The untapped potential of clinical free-text: understanding privacy risk in electronic health records
Arlene Casey, Dunhill Medical Trust Research Fellow | Principal NLP Data Scientist
At Scotland’s Health Research and Innovation Conference, I recently gave a presentation (awarded best talk) to delve into our Scottish Safe Haven Network (SSHN) collaboration addressing the challenges of creating an access pathway to clinical free-text.
Clinical free-text data (typed notes from medical practitioners) is a treasure trove that constitutes 70% to 80% of health information, but often remains inaccessible for research purposes. Through our efforts, we aim to revolutionise health research, and ultimately patient care, by creating a pathway for data access.
Privacy Concerns: a major hurdle for access to clinical free-text
Despite the wealth of information embedded in unstructured clinical reports, the majority of health research relies on structured data.
One of the significant hurdles in providing clinical free-text for research lies in privacy concerns. Traditionally, manual redaction processes have been required to ensure patient confidentiality. However, these processes are time-consuming, and therefore may not able to be undertaken at the scale required or always completed within standard research project timescales.
Our work addresses this critical issue head-on, focussing on the removal of identifiers – both direct (names, dates of birth) and indirect (potentially revealing too much information, or an accumulation of information, that increases the risk of a patient being identified, such as where a medical event took place and/or detailed family information) – to pave the way for more efficient and secure access to unstructured data.
Understanding Public Perspectives
Public perceptions around using free-text data for research and managing privacy risks is integral to our work and is a foundational element of our approach.
We combined insights across our engagement work to provide a nuanced understanding of participant deliberations concerning free-text patient data and Trusted Research Environment (TRE) reliability. These public perspectives have fed directly into our approach to understanding and identifying privacy risks in free-text.
Direct Privacy Risk: a collaborative approach
Whilst there is existing research in AI models to address direct risks, often these models are not publicly available or are built on non-UK based data meaning they do not work well when applied to NHS data. The SSHN has worked together to propose a national standard on what direct identifiers are and are labelling a large set of hospital records that will be used to train a de-identification model to work across the Scottish population.
Indirect Privacy Risks: a novel approach
In a first-of-its-kind effort, our project has explored indirect privacy risks within clinical free-text — an area largely unexplored in previous research.
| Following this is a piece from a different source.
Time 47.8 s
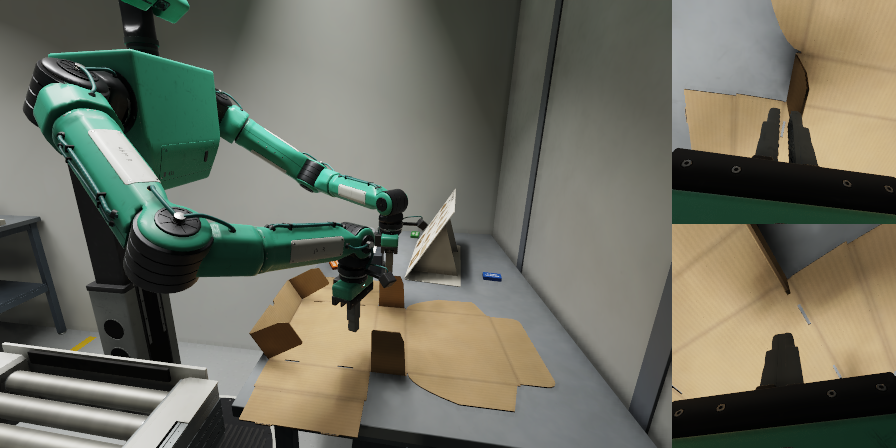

By extracting one year's worth of hospital discharge summaries from major NHS Lothian hospitals, the team applied innovative Natural Language Processing (NLP) approaches to identify and understand potential privacy risks associated with indirect identifiers.
Through meticulous review and analysis, the team identified six main categories of indirect privacy risks: Unique Medical Events, Social, Locations and Organisations, Mental Health, Police, and Crime. The occurrence of these risks was not isolated: often, where one category surfaced within a sentence, a cascade of others could be found in subsequent reports. The age range of patients and the frequency of hospital attendance emerged as crucial factors influencing the cumulative risk of identifiability. This comprehensive categorisation underscores the necessity of extending privacy considerations beyond the scope of current research on direct identifiers.
From Data Extraction to Visualisation: a comprehensive approach
The team developed a prototype dashboard aiming to revolutionise the process at the data access stage, effectively de-risking free-text when it is shared for research purposes. The prototype helped specialists explore how they could apply a proportionate-based risk approach to better understand data privacy risks and make more-informed decisions.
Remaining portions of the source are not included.